CM-U: All right. Let's start with when you made it, and did you make it in New York?
Wade Guyton: All right. This piece was made in New York. But I didn't make it in this studio. At that time, let's see, it was about—it would have been December 2009. Right?
CM-U: So just last December?
Wade Guyton: No. No, 2008, sorry.
CM-U: No, eight, okay.
Wade Guyton: Okay, December 2008, in my studio in midtown, which is much smaller than this. So I was never able to see the whole piece together until I got it to Milan. So I was making individual…
CM-U: Oh, so you never actually saw it installed together.
Wade Guyton: I didn't see it. And I actually didn't know if it would work as one, single piece until it was installed there.
CM-U: How did you—I mean this is jumping ahead, I know, but did you have to play with where the parts went in relation to one another?
Wade Guyton: Luckily, if I remember correctly, as it was unpacked, the proprietors took them out of the crates. We stretched them in New York, and then sent the eight individual canvases there. And I knew the room. I knew it was a long, narrow room. And I hoped it would work, but I still wasn't sure if it would. And as they unpacked the individual panels, they just leaned them against the wall. And if I remember correctly, that order we kept, so...
CM-U: Is that important to you, that element of chance? That that's the way they came out?
Wade Guyton: Yes. I mean it always—I'm not saying that I wouldn't have changed it, but I think it did work out, luckily. And the chance—chance is always involved in my work in a number of ways.

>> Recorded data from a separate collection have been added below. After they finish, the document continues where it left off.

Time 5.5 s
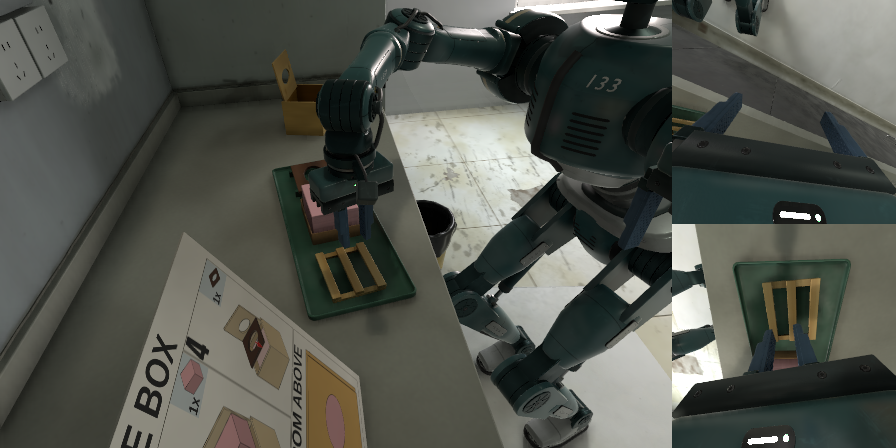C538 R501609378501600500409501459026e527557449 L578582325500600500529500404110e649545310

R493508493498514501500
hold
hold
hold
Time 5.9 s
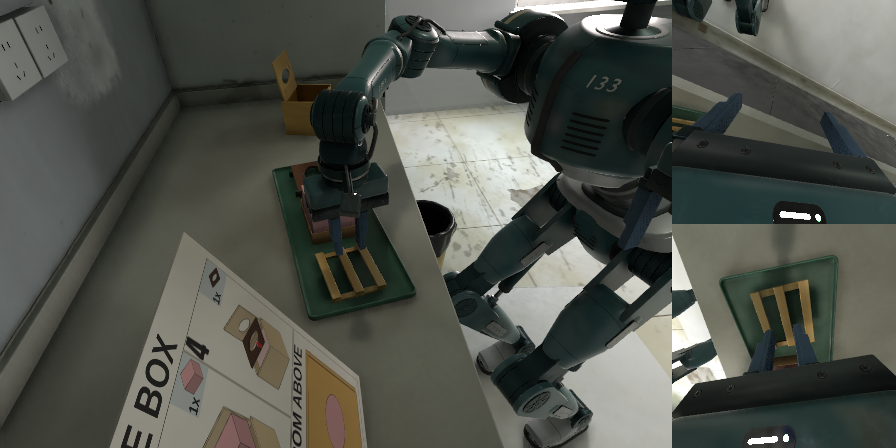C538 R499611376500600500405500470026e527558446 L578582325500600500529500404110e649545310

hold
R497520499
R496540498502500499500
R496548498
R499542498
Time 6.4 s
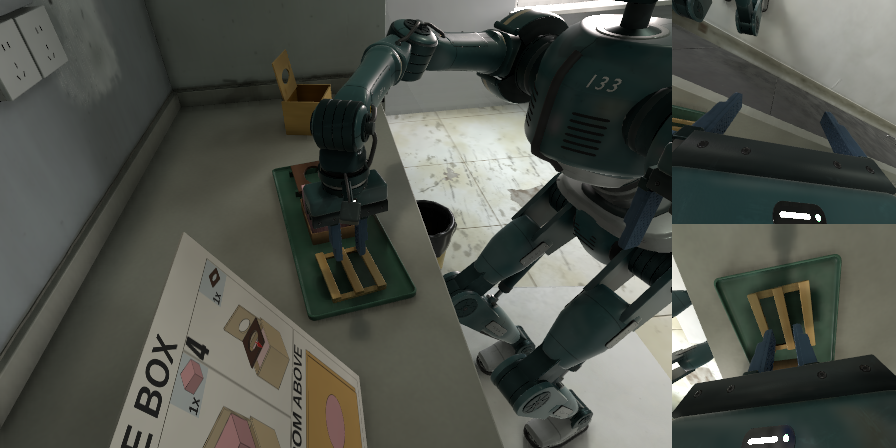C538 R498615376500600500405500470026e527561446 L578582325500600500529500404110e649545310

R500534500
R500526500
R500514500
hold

And in the installation as well as in the making so…
CM-U: What about…
Wade Guyton: But this piece would not be rearranged. Like that one opening of the crate, and arranging the paintings would happen once. And then that became—then the piece was complete, and that became the template for the piece. So it's not like we could rearrange the panels again.
CM-U: Right. Okay. And what about the distance between? Just while we're on installation.
Wade Guyton: Um, I decided that on-site, but I knew that the spacing would make a big difference. I was able to see like two or three together in the studio, and I realized as they were further apart, that this white gap became a major part of the piece. And the gap between like this white part of each panel is kind of a gap in the printing. It's part of the file, but it's a hole in the file. And so that this gap and this gap, their relationship was really important. So the spacing—I realized as this space got closer to this. These being more similar seemed to work better, holding the piece together as one. And as they got further apart, you—you read them as individual panels. And if they got too close together—the strange thing is as they got closer together, they also read as separate panels. And when you're looking at it with this spacing. Or at least I have even now, I get confused. I don't really get confused, but optically, there's a confusion between that space and—or where the panels might end. Like the fold in each panel and the gap between the panels. It's really clear like in a photograph, straight on. You always—your eyes want to go to the gap between, instead of to the center of the painting.
CM-U: That's interesting. Why is that, do you think?
Wade Guyton: I don't know.
CM-U: That's right. That's right. That is true.
Wade Guyton: Yeah. But I like that experience, and I had only shown the individual panels before. And of course, the center seam was the center. And I always hang them low, they have something to do with my body size, and relating to—relating to that center seam and the symmetry or asymmetry of the panel. So putting them all together, this other space popped out at me.